The difference between Fifty Shades and Twilight would be the lack of sparkly vamps in the former and the lack of actual sex scenes in the latter. The writing is pretty crappy in both- in Fifty Shades we have the same catchphrases over and over again- just like Twilight (while hearing about her inner goddess the first time was clever, by the end of the book, the next time her goddess got ready to have sex I was going to to slap her). I can’t even tell you how many times I read the same thing over and over again, and it wasn’t because I was not hitting the next button, but just because I think EL James just ran out of programming and started to repeat herself.

Basically, it’s a pretty crappy book that has attracted the attention of the world and is running circles around everything else. It spreads like wildfire, and while I’m not exactly sure why, I have some theories.

One, it’s fun to read what everyone else is reading. Then you know what’s going on, you can actually converse about it (and boy is there stuff to talk about in this book), and you feel connected. We like connected.

Two, romance is a huge seller in general, and I doubt that it’s that uncommon for romance best-sellers to…well, be best sellers.

Three, Fifty Shades is a media-grabber because 1, it was originally fan fiction, 2, it was originally published as an e-book, THEN went to paperback, which isn’t usually how these things are done, and 3, it’s erotica, not romance. Yes, I said it. I will also say it is NOT “mommy-porn,” which is a phrase that really bothers me and I’d like to hurt the person who invented it. Ana is just out of college, completely naive about the world, falls for a 28 year old guy- on what planet was this written for women who have children alone? It was written for fans of Twilight. Who may or may not be mothers, college students, doctors, teachers, bus drivers, secretaries, IT geeks, whatever. I could really give a crap who reads this, except that I wouldn’t recommend it for the book club. Could be awkward.

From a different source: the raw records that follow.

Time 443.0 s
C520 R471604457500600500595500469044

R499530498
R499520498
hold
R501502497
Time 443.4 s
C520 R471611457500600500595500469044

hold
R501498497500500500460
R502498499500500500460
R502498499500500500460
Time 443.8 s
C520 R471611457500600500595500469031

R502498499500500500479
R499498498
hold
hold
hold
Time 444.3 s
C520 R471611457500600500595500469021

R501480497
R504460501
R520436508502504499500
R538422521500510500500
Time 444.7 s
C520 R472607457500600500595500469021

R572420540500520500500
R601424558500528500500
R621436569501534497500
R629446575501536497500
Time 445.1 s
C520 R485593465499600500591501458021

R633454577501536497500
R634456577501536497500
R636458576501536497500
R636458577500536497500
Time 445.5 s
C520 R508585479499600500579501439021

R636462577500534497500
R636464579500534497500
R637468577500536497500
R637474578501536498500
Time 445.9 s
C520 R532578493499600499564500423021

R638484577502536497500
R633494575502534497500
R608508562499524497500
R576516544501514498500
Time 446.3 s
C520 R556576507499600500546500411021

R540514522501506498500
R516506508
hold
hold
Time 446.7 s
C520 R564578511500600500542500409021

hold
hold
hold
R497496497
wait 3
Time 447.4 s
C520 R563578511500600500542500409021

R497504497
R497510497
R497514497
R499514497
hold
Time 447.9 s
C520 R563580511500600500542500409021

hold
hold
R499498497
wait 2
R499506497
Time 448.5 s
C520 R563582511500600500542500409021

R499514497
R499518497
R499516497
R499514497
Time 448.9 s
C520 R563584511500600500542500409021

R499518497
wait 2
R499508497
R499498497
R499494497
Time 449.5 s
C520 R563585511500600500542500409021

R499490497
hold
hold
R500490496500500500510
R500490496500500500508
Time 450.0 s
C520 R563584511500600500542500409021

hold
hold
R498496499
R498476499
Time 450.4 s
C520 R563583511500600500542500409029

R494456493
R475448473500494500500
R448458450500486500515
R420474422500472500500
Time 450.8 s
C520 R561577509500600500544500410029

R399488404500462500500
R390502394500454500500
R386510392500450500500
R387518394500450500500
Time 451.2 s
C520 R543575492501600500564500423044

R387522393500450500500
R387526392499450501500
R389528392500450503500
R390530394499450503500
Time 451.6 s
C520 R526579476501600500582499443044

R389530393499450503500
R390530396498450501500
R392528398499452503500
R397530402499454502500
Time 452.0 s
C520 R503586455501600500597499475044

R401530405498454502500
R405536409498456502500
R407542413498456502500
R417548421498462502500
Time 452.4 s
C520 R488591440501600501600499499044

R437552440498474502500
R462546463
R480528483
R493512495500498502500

So beside the crappy writing and the sometimes questionable sexual choices (note: the BDSM stuff is really only the first book. The second two are much, much more what Christian so fondly calls “vanilla,” and only ventures into unknown territory once in a great while. I am seriously frustrated with reviewers who say women who read this are seriously into S&M and it’s a reflection of the kinky things women want, without mentioning the second and third books. It’s about a woman falling for a dangerous man and her attempt to change him while not changing him and how that never works, unless he wants to change himself. OR she changes for him), what’s my problem with this book? Nothing really. It isn’t my cup of tea, but whatevs. Neither is Ayn Rand.

What I do have a serious problem with, is the backlash against this book, especially coming from librarians. There’s been a LOT of chatter over the last week or two about LIBRARIANS (DEFENDERS OF THE FIRST AMENDMENT AND PROTECTORS OF THE FAITH) pulling these books from shelves and refusing to buy it for their patrons! I’m fairly frothing at the mouth. Censorship is bad. Judging your patrons based on their checkout habits is bad. Refusing to buy popular fiction because you don’t like it/agree with it/someone complains about it is bad. What about the ALA Code of Ethics and Bill of Rights!

I. Books and other library resources should be provided for the interest, information, and enlightenment of all people of the community the library serves. Materials should not be excluded because of the origin, background, or views of those contributing to their creation.

(from the ALA)

It says it right there. Books should be provided for the interest of the user (Fifty Shades certainly has interest. 1933 holds on 434 physical copies, 2203 holds on 144 e-book versions at the NYPL alone). Books shouldn’t be excluded based on the views of the authors. E.L. James thought Edward would be a freak in the sack and that Bella would go for it, and she wrote it down and is making bank. Librarians who are pulling this book are embarrassing me. Stop doing that, and go do something else, like program a writing seminar for your patrons. If there are any more fan fiction bestsellers, I’d like them to be better written.